A bondage cover, as opposed to a bondage magazine, was a general-interest magazine that featured bondage imagery on its cover, usually an image of a bound and gagged woman.

== Painted covers ==
These were the earliest examples of bondage cover art images, and ran from about 1910 (when the pulps became more common) until roughly 1975 (when the "men's adventure" type of magazines started to disappear).
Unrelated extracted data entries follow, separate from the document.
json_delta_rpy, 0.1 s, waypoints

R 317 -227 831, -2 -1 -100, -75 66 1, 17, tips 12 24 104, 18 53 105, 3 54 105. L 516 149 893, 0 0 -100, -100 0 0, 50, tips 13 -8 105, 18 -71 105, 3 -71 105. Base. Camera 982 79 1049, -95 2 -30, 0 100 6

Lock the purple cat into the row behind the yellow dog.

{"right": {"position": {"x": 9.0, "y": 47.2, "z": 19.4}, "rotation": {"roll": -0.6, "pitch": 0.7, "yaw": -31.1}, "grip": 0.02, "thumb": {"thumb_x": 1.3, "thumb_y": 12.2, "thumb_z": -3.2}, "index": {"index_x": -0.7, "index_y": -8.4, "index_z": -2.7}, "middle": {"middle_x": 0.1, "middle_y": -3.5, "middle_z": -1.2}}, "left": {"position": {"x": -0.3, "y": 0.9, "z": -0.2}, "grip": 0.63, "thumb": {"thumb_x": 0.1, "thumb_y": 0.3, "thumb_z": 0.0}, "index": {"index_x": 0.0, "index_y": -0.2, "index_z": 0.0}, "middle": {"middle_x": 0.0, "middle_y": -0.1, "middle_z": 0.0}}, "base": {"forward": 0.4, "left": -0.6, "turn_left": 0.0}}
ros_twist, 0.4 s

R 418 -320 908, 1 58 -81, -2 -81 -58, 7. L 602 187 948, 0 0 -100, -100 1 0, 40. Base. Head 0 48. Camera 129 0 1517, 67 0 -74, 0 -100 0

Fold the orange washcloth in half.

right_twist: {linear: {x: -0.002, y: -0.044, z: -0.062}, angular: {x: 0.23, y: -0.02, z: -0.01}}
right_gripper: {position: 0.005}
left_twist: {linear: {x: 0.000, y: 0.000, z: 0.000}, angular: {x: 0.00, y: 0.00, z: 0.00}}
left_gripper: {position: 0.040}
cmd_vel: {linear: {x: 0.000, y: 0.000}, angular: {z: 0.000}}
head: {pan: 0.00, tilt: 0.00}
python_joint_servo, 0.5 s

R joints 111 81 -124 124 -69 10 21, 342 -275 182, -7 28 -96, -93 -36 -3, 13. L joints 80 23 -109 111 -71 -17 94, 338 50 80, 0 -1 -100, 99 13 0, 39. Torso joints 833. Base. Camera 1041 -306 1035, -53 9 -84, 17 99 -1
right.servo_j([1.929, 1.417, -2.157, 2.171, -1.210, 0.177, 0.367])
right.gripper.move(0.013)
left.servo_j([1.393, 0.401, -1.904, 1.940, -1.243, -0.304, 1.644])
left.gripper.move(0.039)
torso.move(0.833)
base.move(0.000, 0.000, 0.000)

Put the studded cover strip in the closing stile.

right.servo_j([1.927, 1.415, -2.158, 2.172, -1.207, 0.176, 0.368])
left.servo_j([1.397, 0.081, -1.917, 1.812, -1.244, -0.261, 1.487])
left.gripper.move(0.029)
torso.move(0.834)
The peak era for these seems to be the 1930s with weird menace and detective pulps and the 1960s heyday of men's adventure magazines.

== Photo covers ==
Perhaps the earliest detective magazine to employ photographic covers was Actual Detective Magazine, whose first issue appeared in November 1937. The earliest use of a color photo on a cover is the February 1939 issue of True magazine, with the February 1940 edition apparently the first to feature a gag worn by a damsel in distress. The peak era for these was the era from roughly 1959 until 1986, when, due to the Meese Commission (a contribution by Park Dietz), and the end of a few of the publishers of detective (or "true crime") magazines, the main era of the bondage cover ended, though there were a few issues of Detective Dragnet in the late 1980s and early 1990s, and a brief revival from about 1994 until 2000, though even then they were few and far between (unlike the late 1960s, when at least two such covers could be seen monthly). Also, the use of over-the-mouth gags was common enough that the slang term "detective gag" is used for it.

== Controversy ==
Due to many detective magazines and comics being aimed at younger audiences, bondage covers often caused controversy. Controversy intensified in the socially conservative 1950s, prompting psychiatrist Fredric Wertham to write his 1954 book Seduction of the Innocent. Examinations of bondage covers and other related phenomena let to the creation of the Comic Code Authority.